You are not being kind to yourself!
It stands to reason that we are going to look like / take after our own parents or grandparents - rather than some body elses .
I have inherited a few things from the female side of my family I'd rather be without, but we don't get to choose.
Somewhere I read " make sure you choose your parents wisely! "
We all turn into someone we didn't expect to. I for one was sure I'd always stay young. Hmmm... what happened? Your post reminds me of the old saying, Too soon old, too late smart. That's me.
I see more of my mother in me everyday. She and my dad were short chubby people. I am following that path. I also hear myself sounding more and more like her too. I had promised myself I wouldn't. :(
I don't look in mirrors either. It means I sometimes walk around with food on my face of course, but it is still better than facing up to reality!!
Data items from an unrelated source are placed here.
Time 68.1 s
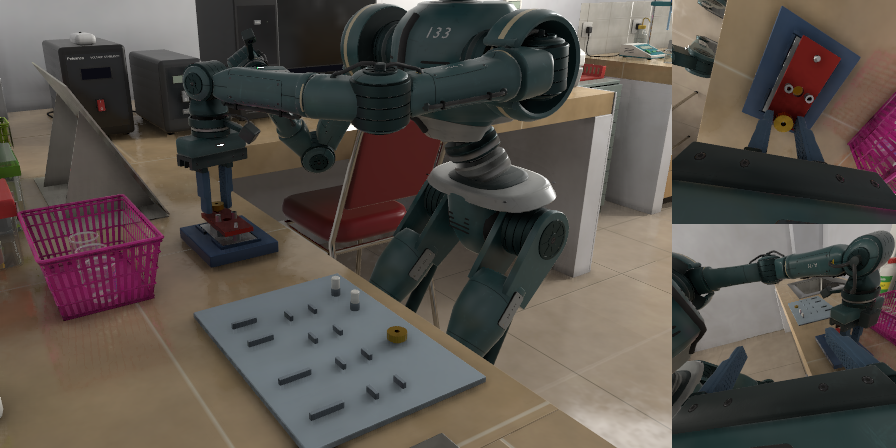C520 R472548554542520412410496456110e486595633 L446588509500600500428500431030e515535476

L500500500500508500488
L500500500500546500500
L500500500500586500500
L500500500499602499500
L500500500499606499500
But it is not how we look that is important, is it? And aging is just inevitable - as for most people, is getting larger.
But I would never have wanted a thin grandmother. Grannies should be warm and soft and cuddly and round and smell of powder. I will probably have a different view when I reach that stage myself and with a 19 year old daughter I guess I may not have to wait too long! Yikes!
My mother is very tiny too - it is a weird thing somehow to be much bigger than your mother. Well, it always seems that way to me - she makes me feel gawky and clumsy!
Every time I look in the mirror, I see my mother staring back at me. It's scary.
Well it looks as if Leo is coming around. At least he is looking at the camera this time! Hopefully his training will take effect and it will be business as usual there. Ugh, please don't ever let me see my Grandmother when I look at myself in the mirror. God love her.
I didn't know my mother's mom. She died when my mother was young and there are no pictures of her.
So people sometimes tell my mother that I look just like her... but then my mother protests and says no June looks like me when I was younger... so how do you think that makes me feel? LOL
Hate pics of myself 'cause I don't like my shape. Or how my mouth usually looks. When I show a pic of me, it is..... an event. lol
Yes, feel wonderfully *privileged* to see the one on my blog! lol
Mari-Nanci
Leo is adoreable.Thanks for sharing his photo.
I'm so with you on the grandma thing Meggie. I even blogged about it around my birthday -- why is it that when I look in the mirror, I see my beloved grandma looking back out at me? Several years ago, I saw my cousin after not seeing him for about 30 years. In dismay, I blurted out "You look just like Grandpa." I now know, in spite of the fact that we adored our grandpa, that must have been just a bit of "Wow -- look how old you've become!" Oh well, as they say, it's better than the alternative!
Reading your story and these comments has reminded me a time when I crammed not only my foot but much of my leg in my mouth. While looking at some photos of my grandmother from the 1920s or 30s, I said (with an unflattering air of surprise) "gee, Grandma, you were pretty when you were young!"
As Jellyhead and a few others have pointed out, we're all quite aware that you're a stunner AND you're able to pull off wearing some really amazing hats. I'll bet your mother was proud of you both for your appearance and character until her very last breath.
I did not know my Grandmothers very well. I wish had. I often wish I had the memories of a kind and loving Grandmother. I decided some time back I would be my own Grandmother. I would be the one I so longed for. I could give to myself all the kind words and deeds a Grandmother would bestow on a favorite Granddaughter. The only problem is I too have become puffy. My ideal Grandmother was not puffy. LOL
Now I am working on removing the puffy and becoming an active, slim and trim sort of grandmother!
You are witty and kind and I bet your Grandmother would be ever so proud to call you, "Granddaughter."
The clouds do look threatening.
Stay dry if you can.
Enjoying your photos of the flowers.